13 avril 73 : Après Hanoi (voir 12 avril), Paris annonce son intention de rétablir des relations diplomatiques avec Saigon.
17 avril 73 : Au Cambodge, démission du gouvernent Hang Thun Hak.
19 avril 73 : Pour protester contre le non-respect du cessez-le-feu, les Américains interrompent les opérations de déminage des côtes de la R.D.V.N. Les négociations économiques seront suspendues dès le lendemain. Reprise des vols de reconnaissance au-dessus de la R.D.V.N. Intensification des attaques aériennes américaines contre le Cambodge.
23 avril 73 : Au Cambodge, les deux chambres du Parlement, réunies en Congrès, confèrent des pouvoirs exceptionnels à Lon Nol. Les travaux parlementaires sont suspendus pour 6 mois.
26 avril 73 : Au Cambodge, les troupes du F.A.P.L.N.K. sont à 15 km de Phnom Penh. La ville essuie désormais régulièrement des tirs de roquettes.
27 avril 73 : Reprise à Paris des négociations entre experts américains et nord-vietnamiens.

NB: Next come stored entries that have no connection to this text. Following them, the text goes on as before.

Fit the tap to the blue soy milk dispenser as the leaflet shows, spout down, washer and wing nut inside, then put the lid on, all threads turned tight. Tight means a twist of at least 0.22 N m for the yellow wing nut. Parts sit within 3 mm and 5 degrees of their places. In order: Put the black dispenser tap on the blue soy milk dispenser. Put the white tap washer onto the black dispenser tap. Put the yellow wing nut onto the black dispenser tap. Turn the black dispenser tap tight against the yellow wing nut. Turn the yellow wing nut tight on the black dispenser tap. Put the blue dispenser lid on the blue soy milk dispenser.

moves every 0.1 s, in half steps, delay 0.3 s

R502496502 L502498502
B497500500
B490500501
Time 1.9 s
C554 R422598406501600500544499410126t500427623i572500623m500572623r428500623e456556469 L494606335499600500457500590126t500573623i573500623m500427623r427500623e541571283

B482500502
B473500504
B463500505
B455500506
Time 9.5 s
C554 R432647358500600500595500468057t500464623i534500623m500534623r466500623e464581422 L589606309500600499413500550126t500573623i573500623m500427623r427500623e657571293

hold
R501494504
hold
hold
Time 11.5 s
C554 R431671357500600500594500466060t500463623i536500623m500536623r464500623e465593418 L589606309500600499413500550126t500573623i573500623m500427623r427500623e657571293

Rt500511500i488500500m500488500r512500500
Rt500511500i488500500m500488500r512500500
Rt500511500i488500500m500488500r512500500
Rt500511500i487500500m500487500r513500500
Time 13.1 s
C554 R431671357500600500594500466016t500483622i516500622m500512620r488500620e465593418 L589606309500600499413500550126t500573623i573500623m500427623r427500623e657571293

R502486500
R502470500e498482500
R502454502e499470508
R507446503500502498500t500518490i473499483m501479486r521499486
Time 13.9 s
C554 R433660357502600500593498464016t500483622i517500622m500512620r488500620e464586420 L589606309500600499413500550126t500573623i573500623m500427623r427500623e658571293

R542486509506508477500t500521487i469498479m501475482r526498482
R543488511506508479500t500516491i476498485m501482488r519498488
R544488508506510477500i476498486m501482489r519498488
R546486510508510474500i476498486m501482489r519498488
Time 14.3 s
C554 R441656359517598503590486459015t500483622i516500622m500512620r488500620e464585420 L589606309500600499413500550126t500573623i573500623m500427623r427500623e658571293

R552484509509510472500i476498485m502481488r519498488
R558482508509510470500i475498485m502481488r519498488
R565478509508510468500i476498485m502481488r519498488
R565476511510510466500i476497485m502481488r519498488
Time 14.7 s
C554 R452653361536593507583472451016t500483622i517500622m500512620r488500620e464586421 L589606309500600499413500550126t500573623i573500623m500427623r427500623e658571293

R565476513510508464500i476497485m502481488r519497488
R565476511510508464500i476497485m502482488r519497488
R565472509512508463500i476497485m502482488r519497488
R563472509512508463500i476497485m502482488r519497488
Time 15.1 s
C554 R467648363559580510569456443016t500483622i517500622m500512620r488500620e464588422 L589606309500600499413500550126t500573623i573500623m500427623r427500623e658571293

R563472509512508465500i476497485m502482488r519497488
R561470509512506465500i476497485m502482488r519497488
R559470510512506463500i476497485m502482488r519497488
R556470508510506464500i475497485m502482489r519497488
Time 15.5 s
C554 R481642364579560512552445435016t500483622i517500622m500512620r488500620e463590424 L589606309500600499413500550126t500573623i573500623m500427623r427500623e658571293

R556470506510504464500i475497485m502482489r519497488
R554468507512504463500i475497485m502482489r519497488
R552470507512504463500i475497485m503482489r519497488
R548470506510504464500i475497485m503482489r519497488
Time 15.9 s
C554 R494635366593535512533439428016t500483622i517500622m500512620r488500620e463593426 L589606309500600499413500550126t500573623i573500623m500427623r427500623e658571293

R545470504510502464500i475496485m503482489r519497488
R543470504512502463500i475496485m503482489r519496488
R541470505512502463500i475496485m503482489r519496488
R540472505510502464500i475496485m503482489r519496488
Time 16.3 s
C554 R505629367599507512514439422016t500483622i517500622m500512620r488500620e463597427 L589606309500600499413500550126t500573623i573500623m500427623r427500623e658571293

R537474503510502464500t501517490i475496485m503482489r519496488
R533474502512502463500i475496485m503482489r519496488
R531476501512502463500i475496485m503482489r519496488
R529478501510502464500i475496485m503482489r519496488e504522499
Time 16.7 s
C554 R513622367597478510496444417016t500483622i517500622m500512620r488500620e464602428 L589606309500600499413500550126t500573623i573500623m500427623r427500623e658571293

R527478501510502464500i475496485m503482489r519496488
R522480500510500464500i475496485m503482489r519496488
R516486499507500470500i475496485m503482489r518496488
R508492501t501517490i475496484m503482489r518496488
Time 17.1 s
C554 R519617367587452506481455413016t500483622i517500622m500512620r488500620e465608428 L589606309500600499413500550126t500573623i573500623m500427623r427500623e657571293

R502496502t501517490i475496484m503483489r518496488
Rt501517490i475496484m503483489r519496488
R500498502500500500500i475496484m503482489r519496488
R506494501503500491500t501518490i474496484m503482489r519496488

30 avril 73 : La commission étrangère des Affaires étrangères du Sénat américain envoie au Cambodge ses spécialistes de l’Indochine, James Lowenstein et Richard Moose. Ils sont venus pour connaître la nature et l’étendue des bombardements américains. L’ambassade américaine leur dissimule son implication directe dans les actions aériennes, ce dont les deux envoyés ne sont pas dupes. Des informations remontent jusqu’au secrétaire d’État Rogers qui, jusque-là, ignorait le véritable rôle de l’ambassade et sa compromission dans l’illégalité voulue par Nixon et Kissinger.
Lowenstein et Moose vont produire un rapport qui est rendu public le 30 avril et provoque des remous au sein du Sénat. Depuis octobre 1970, le Congrès a introduit dans chaque loi de finances des clauses interdisant les bombardements autres que ceux visant à protéger les soldats américains. Or, théoriquement, depuis mars 1973, il n’y en a plus aucun en Indochine. Et pourtant les bombardements demeurent avec une intensité inédite (Shawcross, 1979, p. 276).